Privacy of Business Data – A Case Study from Tally Solutions

|Updated on: September 18, 2023

Background

In August 2017 the Supreme Court of India ruled that the right to privacy is a fundamental right, protected by the constitution of India [1]. This led to the first draft of the Personal Data Protection Bill in 2018. After several consultations and debates with various stakeholders, in December 2019 the Personal Data Protection Bill 2019 (PDP Bill 2019) was tabled in the Indian Parliament by the MeitY [2]. A key clause in the Bill refers to the Privacy by Design policy [3]. This clause has triggered a flurry of discussions around what it means for India’s Tech Industry to follow Privacy by Design when dealing with personal data, and recently also when dealing with non-personal data [4, 5, 6].

This case study focuses on privacy of business data. We first explain why Privacy by Design is also very important when dealing with the data of business customers. Then we describe the thought process and the technical considerations that Tally Solutions Pvt Ltd has developed and followed for decades when dealing with the data of their millions of MSME customers. Lastly, we share a few tactical considerations that are useful when executing with Privacy by Design.

Distinction between private and public data, for a business

To ground our discussion on data privacy, let us first understand what is private data in the context of a business. The bulk of all information which is used/processed by businesses are implicitly public data - for example, the existence of a brand, a product, a company is public data since it is traded across multiple businesses. Here are some example criteria to identify data to be private.

  • A data point that violates anonymity is private; some obvious examples: PAN no, TIN no, Bank account no etc.
  • Business confidential information like financials, godown, inventory, bill of materials etc are private.
  • The actual transaction between any two business entities is private - including the fact that 'the two businesses transacted' and not just 'what, and how much’.
  • A master that does not participate in external transactions, participate only in internal transactions, can be potentially considered as private.

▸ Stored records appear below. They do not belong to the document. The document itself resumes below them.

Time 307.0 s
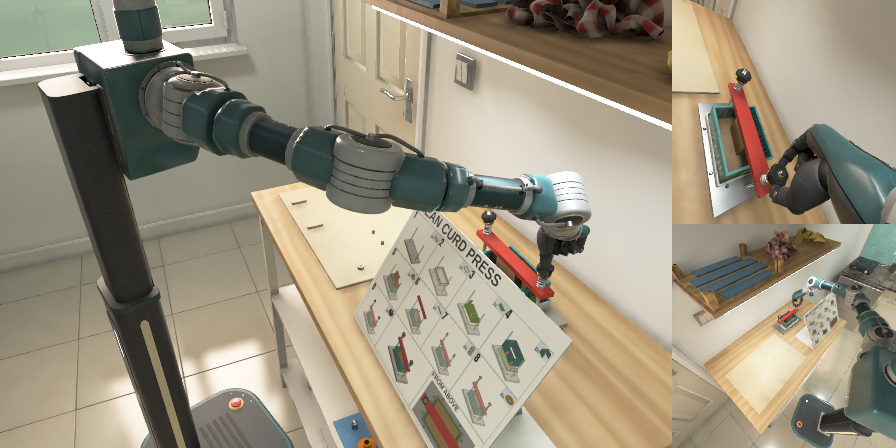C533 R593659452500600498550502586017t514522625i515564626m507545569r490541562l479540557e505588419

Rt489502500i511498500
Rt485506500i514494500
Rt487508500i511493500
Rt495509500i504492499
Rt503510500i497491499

Identifying data to be private vs public is a very important consideration that should be taken conservatively - when in doubt about a specific data point, assume it to be private.

Why is Privacy by Design important if your customers are businesses?

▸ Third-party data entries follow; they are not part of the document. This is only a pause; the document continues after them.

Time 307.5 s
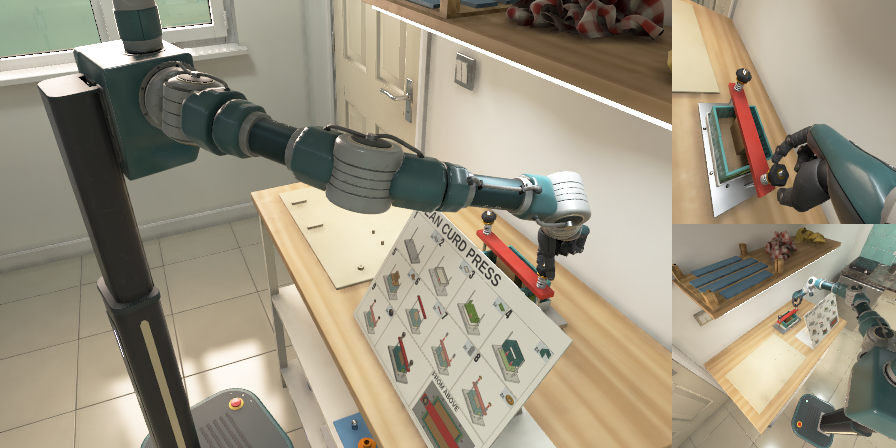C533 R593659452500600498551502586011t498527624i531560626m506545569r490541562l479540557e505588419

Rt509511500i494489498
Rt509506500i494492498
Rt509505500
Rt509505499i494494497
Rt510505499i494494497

For a business that is dealing with personal data, one facet of compliance with the data privacy laws is by ‘getting consent’ to access and/or store the customers’ data necessary to provide the services. However, the notion of ‘getting consent’ is not applicable in the same manner when your customer is a business. Hence, the onus to articulate and practice the concepts of data privacy for business customers mostly lies on the companies with such business customers.

Also, for a business, having full control over access of their data (e.g. financial data) is crucial to guard their competitiveness. So, a company serving business customers should have a transparent and well-defined process for handing the business customers’ data so that the business customers are always both aware of and in control of who can access their data.

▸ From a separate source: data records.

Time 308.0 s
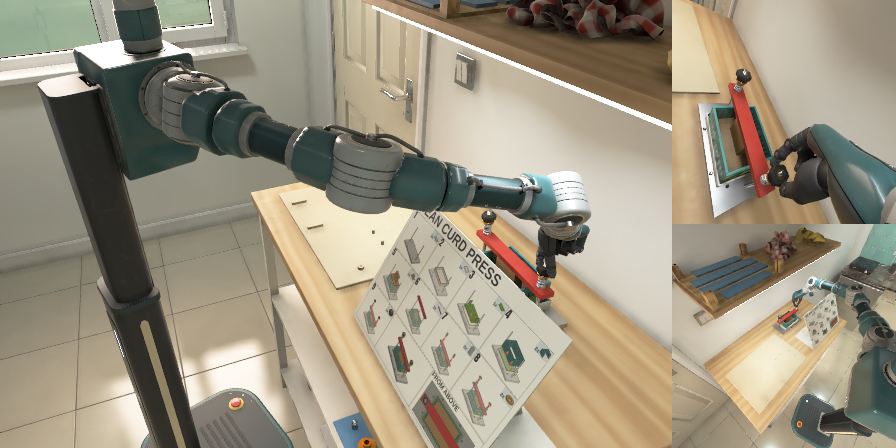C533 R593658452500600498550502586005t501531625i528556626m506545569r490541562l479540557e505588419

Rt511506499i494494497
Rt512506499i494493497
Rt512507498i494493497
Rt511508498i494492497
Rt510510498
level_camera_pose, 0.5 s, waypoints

Last but not the least, upfront focus on data privacy is a perceptible competitive advantage. Such attention to data privacy from day one can ensure that the company’s products are all built with the data privacy considerations put at the core from the ‘design’ stage itself instead of being bolted-on at a later stage. For example, such focus on privacy by design is arguably among the drivers that give Apple a competitive edge and help achieve premium positioning of Apple devices in the computing and smartphone market.

The Tally Way of Data Privacy by Design

Tally Solutions Pvt. Ltd., is an Indian multinational company that provides enterprise resource planning software. The software handles accounting, inventory management, tax management, payroll etc. and is used by nearly 2 million customers [7].

Tally Data Privacy

Tally serves a few millions of businesses today. Much of the architecture of the current product is premise-based, therefore the control of customer data is fully with the customer, including the remote services that it provides. Very shortly, Tally will provide customers anytime anywhere access to their data, with third party services being integrated with the application as indicated in the picture above.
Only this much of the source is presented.